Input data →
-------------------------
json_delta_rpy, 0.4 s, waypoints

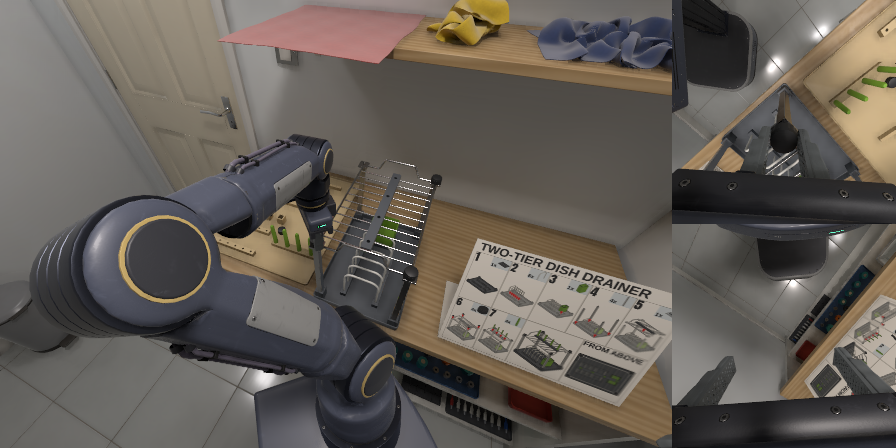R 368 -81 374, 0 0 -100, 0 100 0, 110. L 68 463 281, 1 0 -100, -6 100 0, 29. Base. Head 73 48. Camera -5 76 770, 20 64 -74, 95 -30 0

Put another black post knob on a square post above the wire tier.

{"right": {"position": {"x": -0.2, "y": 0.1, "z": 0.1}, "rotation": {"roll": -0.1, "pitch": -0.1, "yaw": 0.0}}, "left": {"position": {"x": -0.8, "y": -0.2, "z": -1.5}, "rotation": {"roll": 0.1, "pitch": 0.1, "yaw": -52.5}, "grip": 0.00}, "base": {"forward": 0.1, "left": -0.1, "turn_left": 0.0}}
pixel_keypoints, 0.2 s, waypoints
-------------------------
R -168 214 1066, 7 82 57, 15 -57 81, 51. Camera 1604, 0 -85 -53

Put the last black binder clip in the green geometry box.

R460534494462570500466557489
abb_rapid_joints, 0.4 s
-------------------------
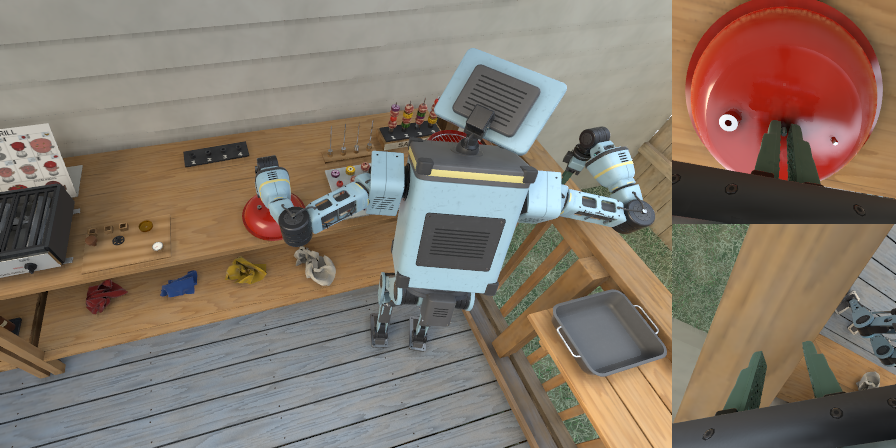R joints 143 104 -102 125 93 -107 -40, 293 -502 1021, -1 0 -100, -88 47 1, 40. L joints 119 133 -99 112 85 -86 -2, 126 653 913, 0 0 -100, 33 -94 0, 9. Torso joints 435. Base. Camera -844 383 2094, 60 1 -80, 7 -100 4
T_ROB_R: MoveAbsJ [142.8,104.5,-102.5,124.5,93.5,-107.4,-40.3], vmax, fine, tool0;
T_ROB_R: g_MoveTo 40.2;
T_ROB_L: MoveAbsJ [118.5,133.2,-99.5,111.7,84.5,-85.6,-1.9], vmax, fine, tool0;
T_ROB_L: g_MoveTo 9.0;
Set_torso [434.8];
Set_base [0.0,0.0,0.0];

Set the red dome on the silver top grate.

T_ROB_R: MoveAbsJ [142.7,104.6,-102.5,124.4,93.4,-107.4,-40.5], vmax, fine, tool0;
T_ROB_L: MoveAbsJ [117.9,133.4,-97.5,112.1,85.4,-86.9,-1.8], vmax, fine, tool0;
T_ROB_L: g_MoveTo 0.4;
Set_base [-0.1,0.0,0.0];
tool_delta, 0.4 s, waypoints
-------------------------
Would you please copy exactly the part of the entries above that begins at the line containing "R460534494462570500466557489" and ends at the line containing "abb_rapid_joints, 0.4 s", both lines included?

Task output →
R460534494462570500466557489
abb_rapid_joints, 0.4 s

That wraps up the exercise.